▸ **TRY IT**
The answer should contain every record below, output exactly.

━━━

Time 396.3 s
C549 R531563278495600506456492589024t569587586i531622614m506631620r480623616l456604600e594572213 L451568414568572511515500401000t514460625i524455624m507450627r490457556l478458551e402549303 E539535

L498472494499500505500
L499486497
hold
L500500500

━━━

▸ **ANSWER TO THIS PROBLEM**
Time 396.3 s
C549 R531563278495600506456492589024t569587586i531622614m506631620r480623616l456604600e594572213 L451568414568572511515500401000t514460625i524455624m507450627r490457556l478458551e402549303 E539535

L498472494499500505500
L499486497
hold
L500500500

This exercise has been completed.